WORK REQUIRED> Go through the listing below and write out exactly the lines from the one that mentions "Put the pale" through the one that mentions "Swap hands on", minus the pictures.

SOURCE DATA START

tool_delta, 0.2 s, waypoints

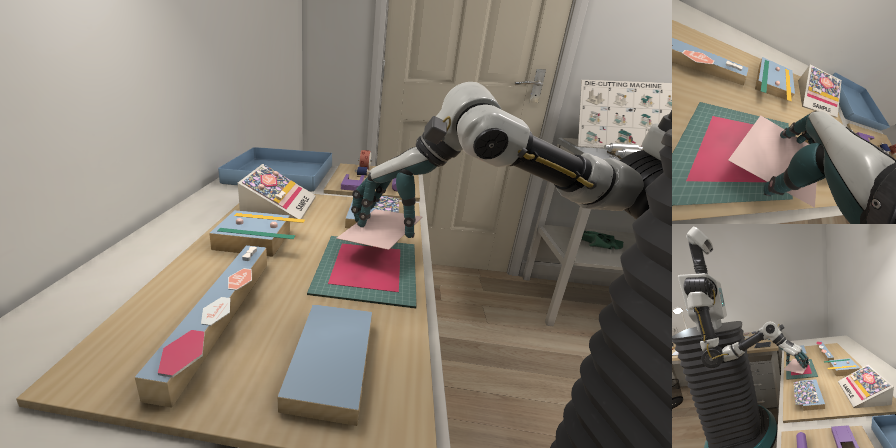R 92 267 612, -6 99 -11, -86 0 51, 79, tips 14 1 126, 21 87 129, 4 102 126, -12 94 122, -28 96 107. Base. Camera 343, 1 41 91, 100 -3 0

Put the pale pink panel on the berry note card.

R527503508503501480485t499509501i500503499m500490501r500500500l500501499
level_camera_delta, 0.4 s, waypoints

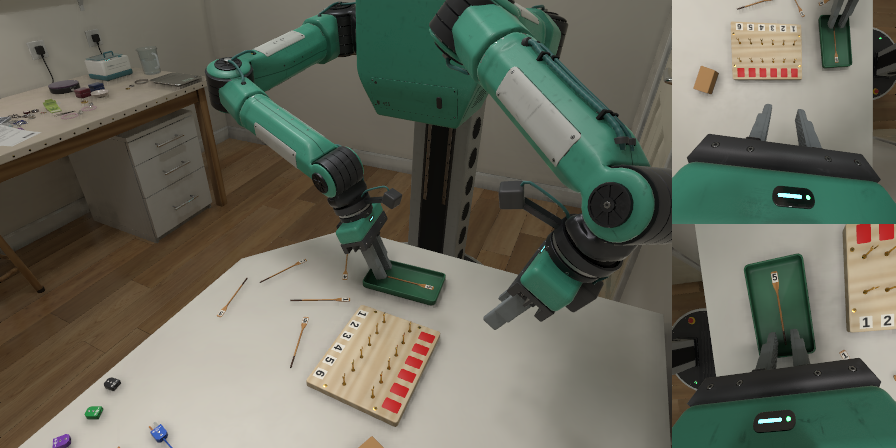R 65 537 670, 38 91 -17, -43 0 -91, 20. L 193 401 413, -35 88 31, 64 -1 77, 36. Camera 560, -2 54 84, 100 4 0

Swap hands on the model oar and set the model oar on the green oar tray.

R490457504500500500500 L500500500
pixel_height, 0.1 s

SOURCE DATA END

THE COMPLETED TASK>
Put the pale pink panel on the berry note card.

R527503508503501480485t499509501i500503499m500490501r500500500l500501499
level_camera_delta, 0.4 s, waypoints

R 65 537 670, 38 91 -17, -43 0 -91, 20. L 193 401 413, -35 88 31, 64 -1 77, 36. Camera 560, -2 54 84, 100 4 0

Swap hands on the model oar and set the model oar on the green oar tray.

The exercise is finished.